For me, the most tedious segments were the ones involving Jeffrey Dahmer, John Wayne Gacy, and Ted Bundy, which are just ‘The Three Stooges only edgy’. These segments are a microcosm of South Park’s humour: the content matter is inappropriate for children, yet paradoxically the execution would have been better suited for them.
Come to think of it, this entire episode encapsulates so many of this show’s problems: tedious jokes, pointing out the obvious, shameless pandering, characters acting like paskudnyaks for no reason, and there are moments when it almost feels as if the writers are trying to be offensive for the sake of being offensive, like the scenes showing Catholic clergy with naked boys. For some reason, child sexual abuse is a little more prominent than usual in this season, and I have no clue why.
Go God Go: Richard Dawkins is an obnoxious snob with an oversimplified idea on how religions work. On this point we agree. Nevertheless, depicting him as shagging a transgender person (who literally threw Scheiße at him, no less) is entirely unnecessary and epitomizes how the writers, like other paskudnyaks, use sexual shaming as a means of petty revenge. We’ve seen this before, most notably with how neoclassical liberals depict Trump and Putin as lovers, and it is a phenomenon that needs to be called out and questioned.
Telling militant atheists that religion does not have a monopoly on violent factionalism is something that they need to understand, but a better, nonfictional example of this was the U.S. Civil War, where both sides idolized George Washington and saw theirselves as defending his values. That they were both mostly Christian is beside the point: many of their other aspects were decidedly secular.
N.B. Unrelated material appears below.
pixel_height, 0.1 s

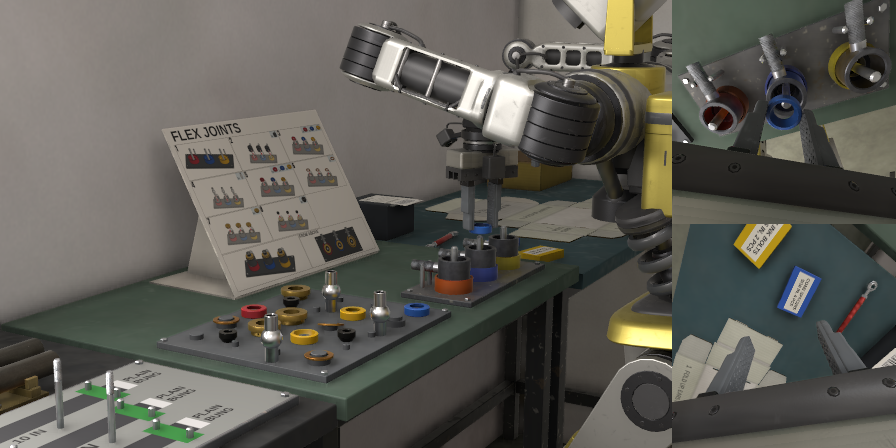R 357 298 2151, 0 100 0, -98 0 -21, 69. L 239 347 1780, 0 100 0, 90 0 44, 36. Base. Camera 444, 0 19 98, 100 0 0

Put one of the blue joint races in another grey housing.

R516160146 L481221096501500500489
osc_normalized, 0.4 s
Finally, as you likely guessed, most of the humour here fails, like Garrison namecalling others and poorly explaining evolution. I shall admit this much: future Cartman’s telephone calls with past self and others amused me, and it is refreshing when the series gets somewhere close to being autocritical. Those few exceptions aside, you are not missing you on much by overlooking this two-part special. It’s boring.
Stanley’s Cup: What the fuck? What the fuck is this? A team of grown-up hockey players beat the shit out of kindergarten hockey players, and then a little kid watches in disappointment before dying at the end? This is supposed to be funny?
I almost want to praise the writers for taking an unexpected turn, but this ending is so confusing and so blatantly unfair that I cannot do it with a clear conscience; the tragedy feels so forced. The jokes are puke, too, like the guy who mimics movie trailers umpteen fucking times.
Here is what the writers said:
Parker: A lot of people didn’t get that one. We thought the ending was really sweet and weird, but nobody really got it.
Stone: The hockey one is like three-quarters of a show, but the ending is fucking sweet.
(Emphasis original.)
Grown-ups beating the shit out of little kids and another dying of cancer is ‘fucking sweet’…? Am I reading this correctly? Is that what they meant?
Judas Priest, I thought that The Losing Edge was kind of boring, but the way that it parodied sports films was ingenious compared to this tedious pile of shit. Unless you are a hardcore misopedist—like Parker and Stone, apparently—leave this pukestain of a season finale alone.
This may be the worst season that I have seen so far, which is impressive considering that the last one had an episode entirely dedicated to mocking transgender people. Aside from the reactionary politics, the twoth biggest issue with this cartoon is that it is so. Fucking. Boring. The fake movie trailer guy in the finale is a perfect example: they rehash the same dull joke umpteen times in the boringest ways possible. Who the fuck laughed at that joke more than thrice, let alone once? He’s imitating a movie trailer: we get it! Come up with something better already you paskudnyaks!
Normally I would pick which episode was the most tolerable, but I don’t feel like doing that today. This season is too horrible. You know what is great, though…? I’m done watching season 10!